Word is that David Cameron rather likes this idea, and is pushing for it to be adopted, although right now it's just a rather expensive report concluding that a rather expensive total re-hash of the police is just what we need in these beleaguered times.
I haven't had time to read the recommendations, and probably never will. I'm too busy trying to resource Blandmore, gee up my team of morale-busted, world-weary PCs, and work out whether I really will be better off next year, as Tom Winsor would have me believe, or worse off, as my A-Level in Maths insists.

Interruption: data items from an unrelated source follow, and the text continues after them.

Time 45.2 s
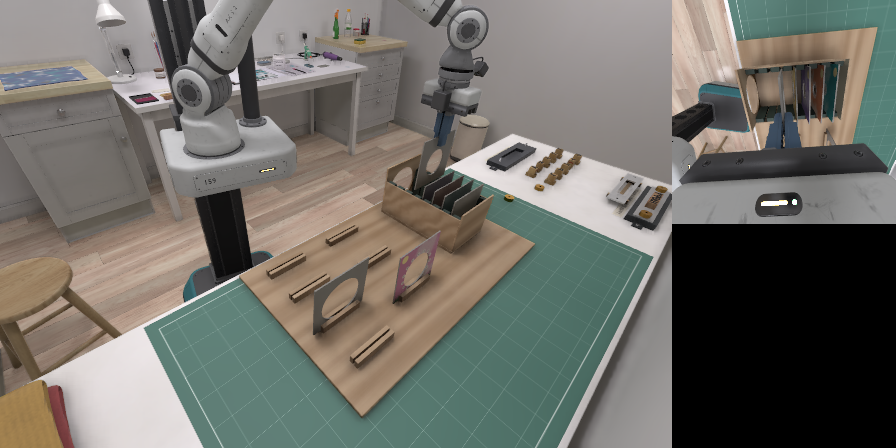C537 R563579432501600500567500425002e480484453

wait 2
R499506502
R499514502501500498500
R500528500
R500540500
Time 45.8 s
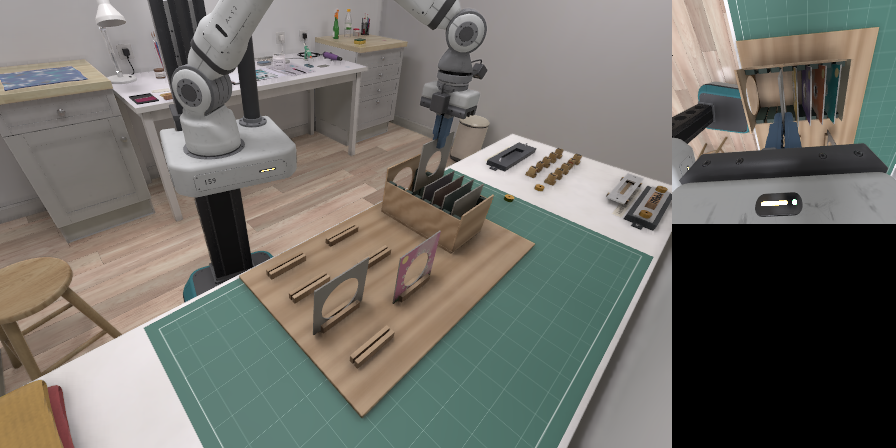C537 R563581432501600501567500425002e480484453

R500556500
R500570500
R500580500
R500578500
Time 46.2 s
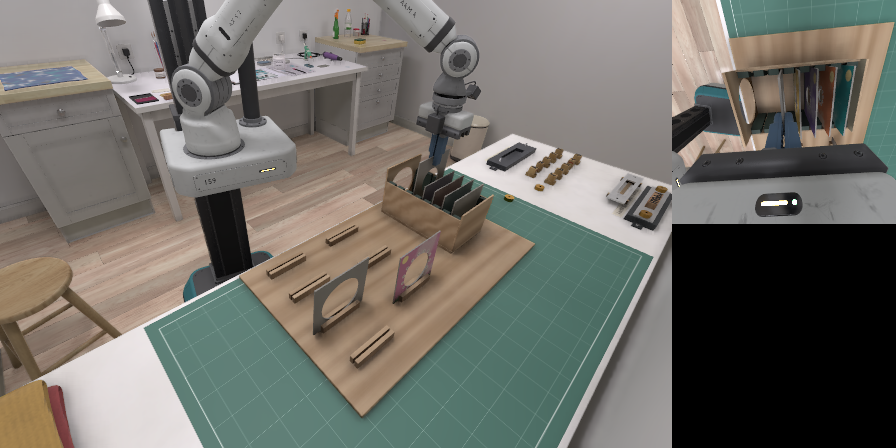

Like many other forces, Blandshire Constabulary has decided that now is a good time to totally renovate its structure, and is hanging the changes on the banner of budget cuts, when the truth is they were dreamt up some years ago when a new Chief Constable took over. In actual fact we had quite a cost-effective structure until Monday, with most of the wastage seemingly originating at HQ. Now HQ has expanded its bureaucracy, and on area money is being hurled in all directions as superintendents play tug-of-war with the best sergeants, inspectors and panda cars, all wanting them for their own brand new empires.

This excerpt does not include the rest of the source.